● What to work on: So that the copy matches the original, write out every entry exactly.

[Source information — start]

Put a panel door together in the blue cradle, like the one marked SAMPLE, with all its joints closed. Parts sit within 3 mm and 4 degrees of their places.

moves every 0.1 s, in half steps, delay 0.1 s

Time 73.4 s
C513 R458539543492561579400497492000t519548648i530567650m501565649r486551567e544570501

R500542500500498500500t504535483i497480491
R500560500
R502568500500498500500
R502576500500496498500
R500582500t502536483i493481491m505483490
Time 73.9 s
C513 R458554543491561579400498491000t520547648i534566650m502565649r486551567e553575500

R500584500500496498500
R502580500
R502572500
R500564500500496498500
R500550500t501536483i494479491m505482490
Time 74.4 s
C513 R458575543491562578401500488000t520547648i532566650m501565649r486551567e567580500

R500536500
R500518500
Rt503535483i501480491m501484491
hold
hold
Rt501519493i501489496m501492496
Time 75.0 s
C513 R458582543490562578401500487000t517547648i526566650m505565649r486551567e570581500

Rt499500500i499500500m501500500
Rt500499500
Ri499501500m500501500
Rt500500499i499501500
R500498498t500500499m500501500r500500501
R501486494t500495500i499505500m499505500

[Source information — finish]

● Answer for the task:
Put a panel door together in the blue cradle, like the one marked SAMPLE, with all its joints closed. Parts sit within 3 mm and 4 degrees of their places.

moves every 0.1 s, in half steps, delay 0.1 s

Time 73.4 s
C513 R458539543492561579400497492000t519548648i530567650m501565649r486551567e544570501

R500542500500498500500t504535483i497480491
R500560500
R502568500500498500500
R502576500500496498500
R500582500t502536483i493481491m505483490
Time 73.9 s
C513 R458554543491561579400498491000t520547648i534566650m502565649r486551567e553575500

R500584500500496498500
R502580500
R502572500
R500564500500496498500
R500550500t501536483i494479491m505482490
Time 74.4 s
C513 R458575543491562578401500488000t520547648i532566650m501565649r486551567e567580500

R500536500
R500518500
Rt503535483i501480491m501484491
hold
hold
Rt501519493i501489496m501492496
Time 75.0 s
C513 R458582543490562578401500487000t517547648i526566650m505565649r486551567e570581500

Rt499500500i499500500m501500500
Rt500499500
Ri499501500m500501500
Rt500500499i499501500
R500498498t500500499m500501500r500500501
R501486494t500495500i499505500m499505500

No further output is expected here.